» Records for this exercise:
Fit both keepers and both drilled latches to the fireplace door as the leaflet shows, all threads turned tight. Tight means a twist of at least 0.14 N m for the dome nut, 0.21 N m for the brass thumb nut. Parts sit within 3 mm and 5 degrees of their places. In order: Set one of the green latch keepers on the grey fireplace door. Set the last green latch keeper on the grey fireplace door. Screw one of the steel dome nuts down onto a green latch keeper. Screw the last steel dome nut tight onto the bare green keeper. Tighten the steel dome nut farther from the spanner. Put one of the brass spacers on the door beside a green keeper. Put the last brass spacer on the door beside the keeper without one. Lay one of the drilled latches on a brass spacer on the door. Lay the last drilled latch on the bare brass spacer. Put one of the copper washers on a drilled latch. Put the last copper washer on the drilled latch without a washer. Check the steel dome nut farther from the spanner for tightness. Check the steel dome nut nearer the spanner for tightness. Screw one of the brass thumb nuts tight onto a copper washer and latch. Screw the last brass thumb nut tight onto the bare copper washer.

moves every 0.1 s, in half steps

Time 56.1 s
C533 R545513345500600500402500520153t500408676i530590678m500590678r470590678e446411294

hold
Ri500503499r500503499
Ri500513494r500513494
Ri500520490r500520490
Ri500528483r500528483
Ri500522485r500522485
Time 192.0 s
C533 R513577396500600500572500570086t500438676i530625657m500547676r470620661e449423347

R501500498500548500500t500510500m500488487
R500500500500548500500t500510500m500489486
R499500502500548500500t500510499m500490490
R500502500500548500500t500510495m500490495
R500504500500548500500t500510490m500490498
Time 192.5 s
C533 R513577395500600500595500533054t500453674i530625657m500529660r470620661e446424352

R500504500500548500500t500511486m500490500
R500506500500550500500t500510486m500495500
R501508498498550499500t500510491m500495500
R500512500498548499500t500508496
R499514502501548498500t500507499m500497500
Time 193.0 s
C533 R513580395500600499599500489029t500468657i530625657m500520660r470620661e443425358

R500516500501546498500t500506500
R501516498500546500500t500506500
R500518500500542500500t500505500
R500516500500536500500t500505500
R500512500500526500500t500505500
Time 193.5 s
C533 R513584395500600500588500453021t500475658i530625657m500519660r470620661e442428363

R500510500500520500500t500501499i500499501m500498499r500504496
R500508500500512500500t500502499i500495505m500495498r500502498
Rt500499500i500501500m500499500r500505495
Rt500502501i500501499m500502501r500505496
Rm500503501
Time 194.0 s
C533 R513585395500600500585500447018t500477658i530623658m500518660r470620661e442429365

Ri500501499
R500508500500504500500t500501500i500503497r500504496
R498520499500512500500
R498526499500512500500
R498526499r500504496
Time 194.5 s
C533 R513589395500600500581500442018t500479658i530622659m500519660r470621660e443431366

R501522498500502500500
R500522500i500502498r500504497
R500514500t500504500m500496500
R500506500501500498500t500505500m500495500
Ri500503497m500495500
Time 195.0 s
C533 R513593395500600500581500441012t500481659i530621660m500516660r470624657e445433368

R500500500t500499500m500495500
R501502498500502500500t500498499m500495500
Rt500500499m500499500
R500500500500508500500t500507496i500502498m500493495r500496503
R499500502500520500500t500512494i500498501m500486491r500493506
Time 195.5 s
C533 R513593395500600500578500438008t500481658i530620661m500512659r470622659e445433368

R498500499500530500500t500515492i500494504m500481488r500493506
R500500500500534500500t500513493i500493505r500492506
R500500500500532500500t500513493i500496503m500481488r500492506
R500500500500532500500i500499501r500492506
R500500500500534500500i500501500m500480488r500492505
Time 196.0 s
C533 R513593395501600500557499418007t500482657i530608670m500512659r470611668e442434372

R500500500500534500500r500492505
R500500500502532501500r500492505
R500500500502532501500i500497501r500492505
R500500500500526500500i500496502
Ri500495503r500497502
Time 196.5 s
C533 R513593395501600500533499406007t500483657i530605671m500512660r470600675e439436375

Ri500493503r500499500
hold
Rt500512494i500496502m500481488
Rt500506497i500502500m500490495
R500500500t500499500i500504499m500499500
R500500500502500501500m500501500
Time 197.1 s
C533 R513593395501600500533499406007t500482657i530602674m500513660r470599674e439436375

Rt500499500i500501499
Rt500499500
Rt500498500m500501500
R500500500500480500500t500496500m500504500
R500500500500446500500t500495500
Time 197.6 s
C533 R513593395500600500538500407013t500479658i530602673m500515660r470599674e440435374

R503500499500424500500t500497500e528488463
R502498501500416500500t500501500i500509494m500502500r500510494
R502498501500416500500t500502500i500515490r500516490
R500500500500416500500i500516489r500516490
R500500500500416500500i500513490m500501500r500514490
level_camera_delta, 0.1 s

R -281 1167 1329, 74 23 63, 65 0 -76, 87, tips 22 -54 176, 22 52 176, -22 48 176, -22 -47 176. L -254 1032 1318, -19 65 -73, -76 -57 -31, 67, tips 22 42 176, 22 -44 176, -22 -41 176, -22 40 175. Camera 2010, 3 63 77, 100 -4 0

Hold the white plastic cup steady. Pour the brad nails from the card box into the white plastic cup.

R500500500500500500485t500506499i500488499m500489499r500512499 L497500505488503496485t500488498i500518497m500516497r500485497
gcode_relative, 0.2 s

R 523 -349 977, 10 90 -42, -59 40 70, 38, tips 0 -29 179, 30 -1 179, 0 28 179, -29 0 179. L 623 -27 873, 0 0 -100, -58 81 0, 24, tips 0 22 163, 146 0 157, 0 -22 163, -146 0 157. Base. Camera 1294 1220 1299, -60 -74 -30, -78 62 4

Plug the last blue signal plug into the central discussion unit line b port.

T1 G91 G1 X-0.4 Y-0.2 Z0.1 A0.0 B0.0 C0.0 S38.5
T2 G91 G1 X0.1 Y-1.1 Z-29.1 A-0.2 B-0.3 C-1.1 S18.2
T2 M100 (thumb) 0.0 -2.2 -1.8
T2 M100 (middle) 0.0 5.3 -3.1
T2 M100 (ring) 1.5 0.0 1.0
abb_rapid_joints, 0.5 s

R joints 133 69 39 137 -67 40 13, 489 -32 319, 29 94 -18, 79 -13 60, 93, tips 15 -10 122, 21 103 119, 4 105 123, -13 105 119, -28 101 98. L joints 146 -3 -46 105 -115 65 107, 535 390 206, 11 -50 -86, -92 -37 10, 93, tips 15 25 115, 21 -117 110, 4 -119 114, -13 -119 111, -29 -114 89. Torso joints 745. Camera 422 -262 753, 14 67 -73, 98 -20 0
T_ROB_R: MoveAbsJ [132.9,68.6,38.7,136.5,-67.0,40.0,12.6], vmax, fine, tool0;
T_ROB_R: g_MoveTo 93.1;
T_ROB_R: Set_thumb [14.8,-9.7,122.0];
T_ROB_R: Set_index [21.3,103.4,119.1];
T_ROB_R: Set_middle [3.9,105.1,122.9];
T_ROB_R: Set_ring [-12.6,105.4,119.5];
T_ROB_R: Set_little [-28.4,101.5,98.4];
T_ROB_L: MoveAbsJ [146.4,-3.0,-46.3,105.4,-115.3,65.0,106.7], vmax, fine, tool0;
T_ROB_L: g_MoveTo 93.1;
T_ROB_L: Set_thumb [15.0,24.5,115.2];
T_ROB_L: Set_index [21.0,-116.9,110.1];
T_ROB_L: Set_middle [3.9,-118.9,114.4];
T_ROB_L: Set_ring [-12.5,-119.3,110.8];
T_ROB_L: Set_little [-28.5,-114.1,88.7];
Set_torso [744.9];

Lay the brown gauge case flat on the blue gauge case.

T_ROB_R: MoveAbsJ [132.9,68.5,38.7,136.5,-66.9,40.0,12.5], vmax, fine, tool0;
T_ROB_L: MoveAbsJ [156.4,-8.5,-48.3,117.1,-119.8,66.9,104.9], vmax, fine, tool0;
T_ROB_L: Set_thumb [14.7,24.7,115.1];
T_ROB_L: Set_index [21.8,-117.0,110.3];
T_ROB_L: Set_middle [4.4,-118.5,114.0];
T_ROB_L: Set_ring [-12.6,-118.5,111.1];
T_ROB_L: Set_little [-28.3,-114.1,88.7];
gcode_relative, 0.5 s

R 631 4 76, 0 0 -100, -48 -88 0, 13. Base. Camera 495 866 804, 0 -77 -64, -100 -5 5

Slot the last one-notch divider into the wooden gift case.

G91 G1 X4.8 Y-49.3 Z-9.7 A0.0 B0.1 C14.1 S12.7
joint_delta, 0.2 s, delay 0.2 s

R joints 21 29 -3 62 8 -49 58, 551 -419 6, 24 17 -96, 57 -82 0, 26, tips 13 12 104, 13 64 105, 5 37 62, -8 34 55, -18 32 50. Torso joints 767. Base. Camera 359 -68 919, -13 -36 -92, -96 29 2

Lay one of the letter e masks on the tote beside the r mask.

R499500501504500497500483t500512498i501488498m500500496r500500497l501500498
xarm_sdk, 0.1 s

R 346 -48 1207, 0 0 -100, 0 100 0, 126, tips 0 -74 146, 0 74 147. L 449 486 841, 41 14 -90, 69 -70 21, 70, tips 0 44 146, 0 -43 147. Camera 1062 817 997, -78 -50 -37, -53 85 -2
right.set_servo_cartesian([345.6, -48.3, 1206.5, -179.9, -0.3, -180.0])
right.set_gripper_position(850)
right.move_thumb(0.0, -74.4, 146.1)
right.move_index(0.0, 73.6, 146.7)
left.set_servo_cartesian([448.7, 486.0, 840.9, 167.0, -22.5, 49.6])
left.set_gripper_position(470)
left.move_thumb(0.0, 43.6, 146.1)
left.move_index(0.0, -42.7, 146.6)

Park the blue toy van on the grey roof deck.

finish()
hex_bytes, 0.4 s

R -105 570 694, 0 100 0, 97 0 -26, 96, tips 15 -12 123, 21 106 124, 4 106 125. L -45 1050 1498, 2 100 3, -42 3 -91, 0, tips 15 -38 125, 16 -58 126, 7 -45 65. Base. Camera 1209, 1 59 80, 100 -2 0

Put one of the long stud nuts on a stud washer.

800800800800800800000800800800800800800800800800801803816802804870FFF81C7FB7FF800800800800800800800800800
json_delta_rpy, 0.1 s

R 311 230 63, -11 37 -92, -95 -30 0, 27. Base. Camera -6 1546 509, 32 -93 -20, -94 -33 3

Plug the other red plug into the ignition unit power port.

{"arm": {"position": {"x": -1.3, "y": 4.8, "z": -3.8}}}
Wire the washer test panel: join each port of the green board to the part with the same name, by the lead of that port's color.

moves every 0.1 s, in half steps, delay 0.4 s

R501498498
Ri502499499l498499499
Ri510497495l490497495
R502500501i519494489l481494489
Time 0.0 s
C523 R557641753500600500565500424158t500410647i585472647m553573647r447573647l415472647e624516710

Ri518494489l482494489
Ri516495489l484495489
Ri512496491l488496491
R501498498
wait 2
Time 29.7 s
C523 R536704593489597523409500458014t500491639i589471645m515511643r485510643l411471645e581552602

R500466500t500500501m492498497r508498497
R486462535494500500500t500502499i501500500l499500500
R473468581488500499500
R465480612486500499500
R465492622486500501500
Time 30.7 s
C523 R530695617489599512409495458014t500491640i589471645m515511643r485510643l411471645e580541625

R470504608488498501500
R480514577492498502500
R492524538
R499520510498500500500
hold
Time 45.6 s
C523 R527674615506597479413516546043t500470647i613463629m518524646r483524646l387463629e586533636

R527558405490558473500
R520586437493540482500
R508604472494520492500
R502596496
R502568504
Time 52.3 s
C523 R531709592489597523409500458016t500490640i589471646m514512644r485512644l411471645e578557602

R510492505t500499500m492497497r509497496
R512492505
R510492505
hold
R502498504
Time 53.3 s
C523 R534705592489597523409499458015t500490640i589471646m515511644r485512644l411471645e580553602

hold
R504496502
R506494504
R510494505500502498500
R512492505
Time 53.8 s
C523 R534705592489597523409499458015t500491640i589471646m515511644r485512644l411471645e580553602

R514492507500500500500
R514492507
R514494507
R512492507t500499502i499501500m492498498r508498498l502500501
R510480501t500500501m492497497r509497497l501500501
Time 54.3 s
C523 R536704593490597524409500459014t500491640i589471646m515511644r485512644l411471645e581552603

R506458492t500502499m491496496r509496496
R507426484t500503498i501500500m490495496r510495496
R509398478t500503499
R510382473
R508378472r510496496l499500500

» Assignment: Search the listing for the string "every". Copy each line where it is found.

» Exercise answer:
moves every 0.1 s, in half steps
moves every 0.1 s, in half steps, delay 0.4 s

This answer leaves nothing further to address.